Wikipatterns includes a wide variety of case studies. These companion chapters come in between the instructional chapters and help show real-life examples of what other companies have done to get their wikis in production settings. He's got interviews with big name software companies like Sun Microsystems, and small software companies. He also includes a few educational institutions, who use wikis in the classroom. It was nice to see such a wide variety of case studies, because it shows how a wiki can be applied to just about any project or discipline setting.
What I don't like
I'm reading Wikipatterns from the angle that the book gives me everything I need to know in order to implement a wiki for my organization. However, there were several times in the book where I felt it was more of a companion to the website wikipatterns.com, a community website that delves into uncovering helpful and hindering use patterns for wikis.
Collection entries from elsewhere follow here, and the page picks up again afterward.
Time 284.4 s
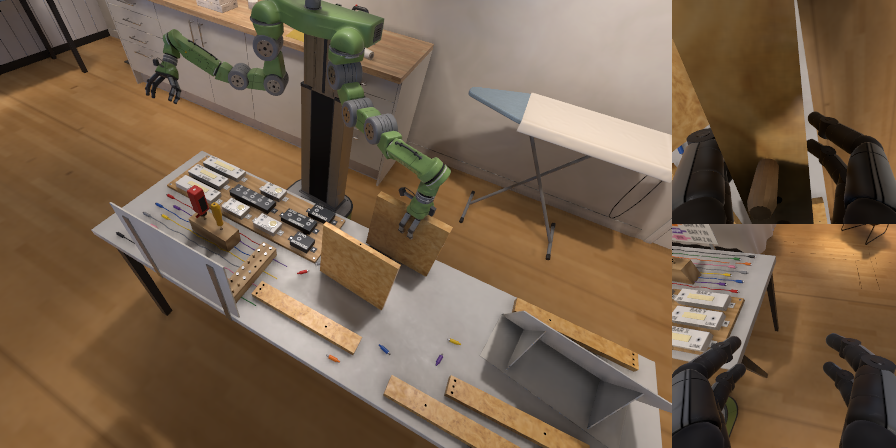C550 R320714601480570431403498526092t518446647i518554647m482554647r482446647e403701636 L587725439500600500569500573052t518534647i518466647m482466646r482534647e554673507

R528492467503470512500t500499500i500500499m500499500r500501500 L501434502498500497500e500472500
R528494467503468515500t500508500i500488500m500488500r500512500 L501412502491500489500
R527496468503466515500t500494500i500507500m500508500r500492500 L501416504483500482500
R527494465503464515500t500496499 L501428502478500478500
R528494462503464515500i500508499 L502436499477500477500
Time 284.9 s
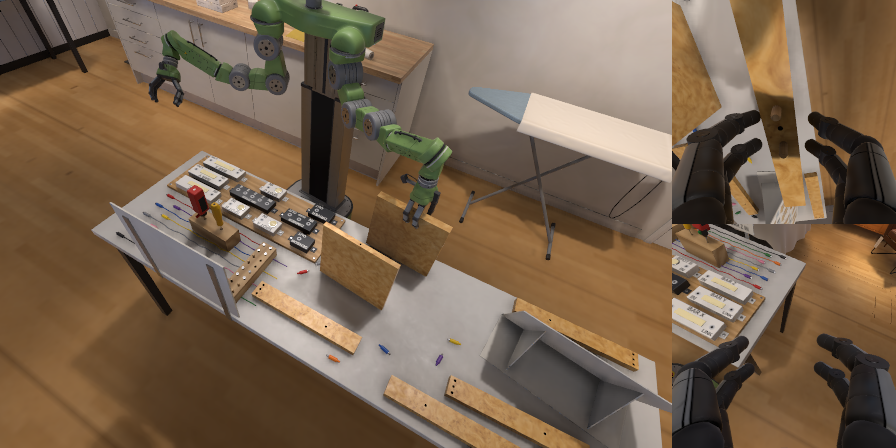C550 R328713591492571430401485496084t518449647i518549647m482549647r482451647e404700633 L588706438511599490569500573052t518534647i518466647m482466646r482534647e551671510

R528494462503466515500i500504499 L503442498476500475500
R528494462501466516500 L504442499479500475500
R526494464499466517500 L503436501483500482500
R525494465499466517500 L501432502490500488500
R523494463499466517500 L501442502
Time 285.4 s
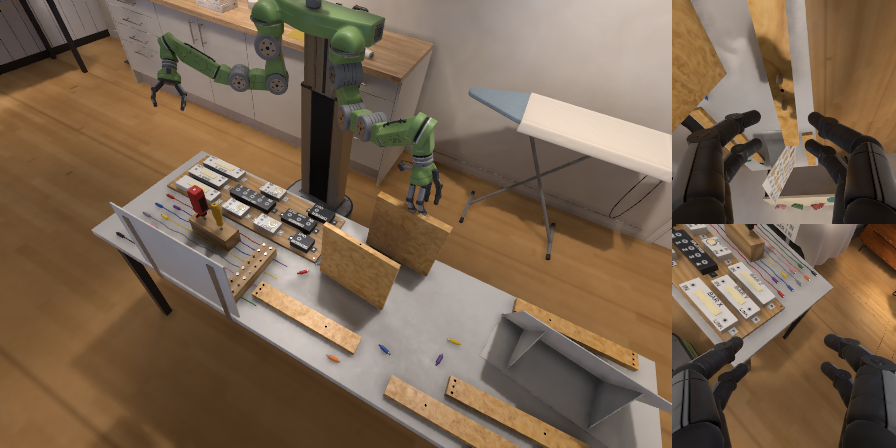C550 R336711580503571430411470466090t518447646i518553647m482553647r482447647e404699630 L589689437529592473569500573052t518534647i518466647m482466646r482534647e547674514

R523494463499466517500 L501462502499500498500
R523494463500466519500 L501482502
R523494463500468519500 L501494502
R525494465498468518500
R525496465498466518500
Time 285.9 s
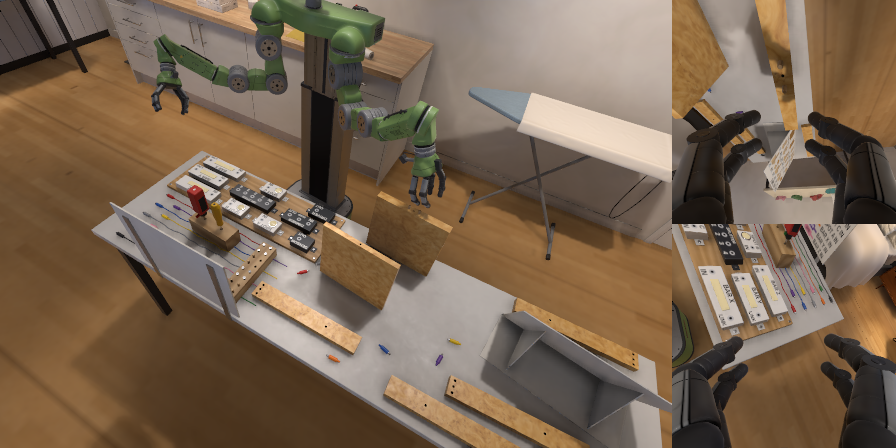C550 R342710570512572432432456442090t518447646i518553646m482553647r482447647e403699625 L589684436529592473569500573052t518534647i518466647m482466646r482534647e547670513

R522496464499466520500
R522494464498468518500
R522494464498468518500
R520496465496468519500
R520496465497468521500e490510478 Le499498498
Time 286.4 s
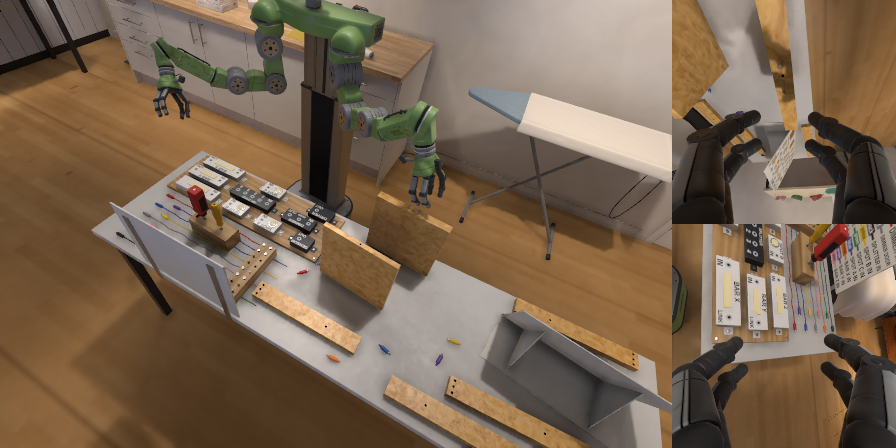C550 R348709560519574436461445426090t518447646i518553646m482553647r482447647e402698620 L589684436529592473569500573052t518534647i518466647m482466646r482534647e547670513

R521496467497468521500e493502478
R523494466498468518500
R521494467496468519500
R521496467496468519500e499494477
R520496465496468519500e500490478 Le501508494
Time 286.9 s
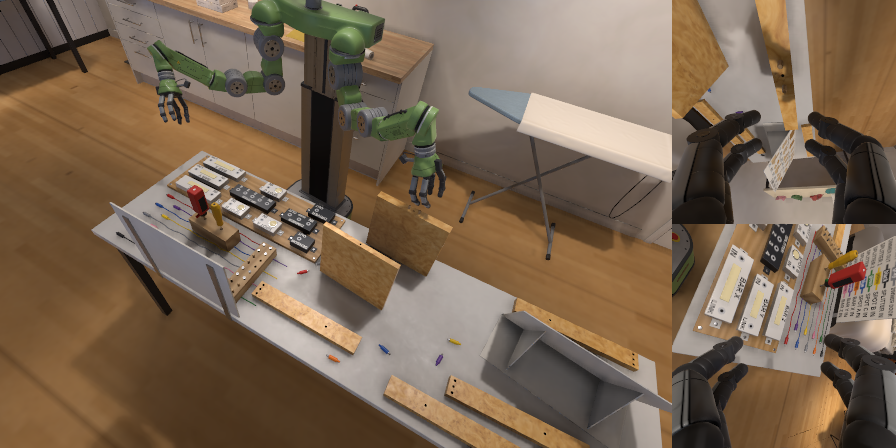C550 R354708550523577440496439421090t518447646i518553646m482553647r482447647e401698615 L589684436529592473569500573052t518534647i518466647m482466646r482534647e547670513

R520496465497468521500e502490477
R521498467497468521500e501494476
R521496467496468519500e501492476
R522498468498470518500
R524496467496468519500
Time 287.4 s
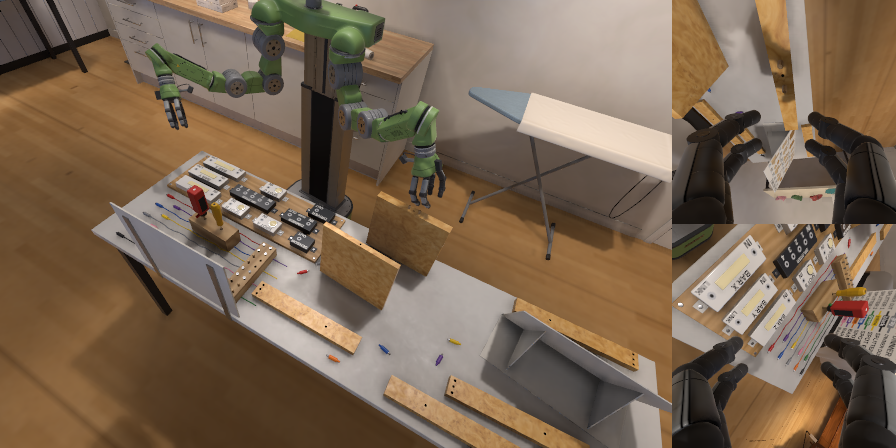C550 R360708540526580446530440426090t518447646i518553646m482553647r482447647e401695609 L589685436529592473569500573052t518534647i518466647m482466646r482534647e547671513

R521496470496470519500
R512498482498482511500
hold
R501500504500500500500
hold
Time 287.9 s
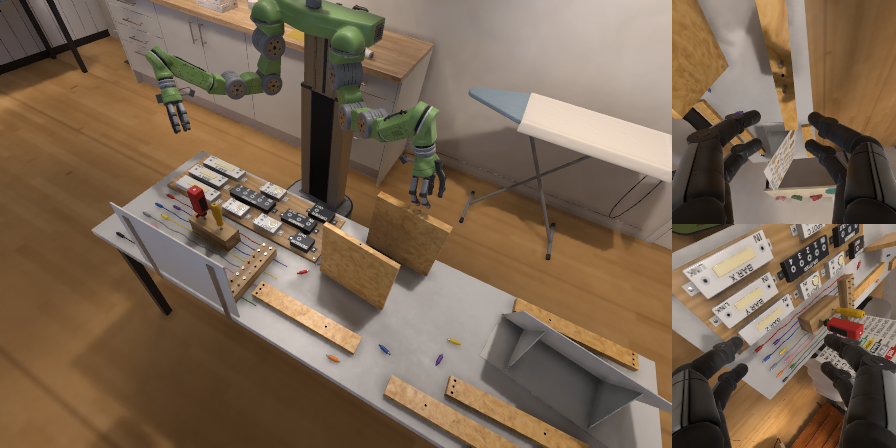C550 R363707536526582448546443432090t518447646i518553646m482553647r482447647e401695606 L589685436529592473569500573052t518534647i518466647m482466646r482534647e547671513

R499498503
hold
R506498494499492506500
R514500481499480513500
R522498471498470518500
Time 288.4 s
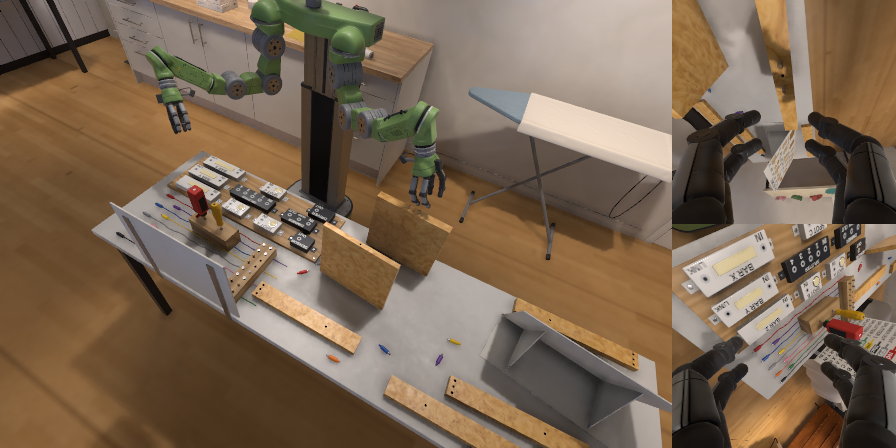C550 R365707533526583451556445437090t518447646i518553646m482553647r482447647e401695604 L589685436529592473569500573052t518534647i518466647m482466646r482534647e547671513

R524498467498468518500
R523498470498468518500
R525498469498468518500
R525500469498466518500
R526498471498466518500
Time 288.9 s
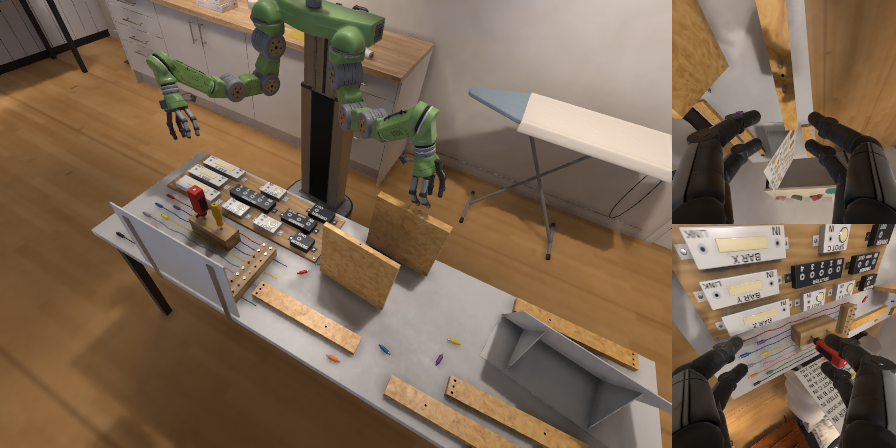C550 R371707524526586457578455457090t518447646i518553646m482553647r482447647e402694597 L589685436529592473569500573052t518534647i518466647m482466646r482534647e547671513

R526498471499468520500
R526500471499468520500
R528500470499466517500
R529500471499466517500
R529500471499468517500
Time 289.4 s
In each of the case study chapters, Mader asks the company he's interviewing to identify helpful and hindering wiki patterns that each encountered while working on their own wiki implementation. This is great to include in a case study, because it suggests things others should do or stay away from when they implement their own projects. However, without some basic understanding and definitions of what these patterns are, do, and mean to you then the book looses some meaning. In this case, you'd have to put the book down and go to the website to look up the names of each wikipattern. And hours later, you may or may not pick the book up because you've been lost once again to the internet. Mader just name-drops these terms, such as “WikiZenMaster” or “ThreadMode”, which left me feeling like it took away from the book's true purpose of being “a practical guide to improving productivity and collaboration in your organization.”
The other downfall of this book is that it focuses a bit too much on the enterprise wiki software. More specifically Atlassian Software Systems, makers of the Confluence brand of wiki. Mader comes right out in the beginning of the book to state that he is Atlassian's Wiki Evangelist and that it's his job to spread the word of wiki far and wide. I don't mind that, I am glad he took the route to tell the audience that his work and personal life blend together. The problem I have with this is that many of the case studies state they used an “enterprise wiki” to get the job done, without stating what package they went with. Out of all the case studies in the book, only one specified they used a “free consumer-oriented hosted wiki service.” This left me thinking that all enterprises use Confluence (even if this is not the case). It would have been nice to see a comparison of what the open source/free wiki packages (such as Media Wiki or PBWiki) can offer a project and how they contrast to their enterprise package counterparts.
Bottom Line
This is a good book for beginners wanting more information on wikis. It guides you through what a wiki is to implementing one in any organization. I also like its solid guidelines on integrating wikis in any business organization. If you've been wanting to give wikis a shot and don't know how to begin or already know what a wiki is but cannot get your coworkers or your organization to buy in then this is the book for you. Wikipatterns costs $29.99 (a bit steep for a book that's only 153 pages, not including the index) and is published by Wiley.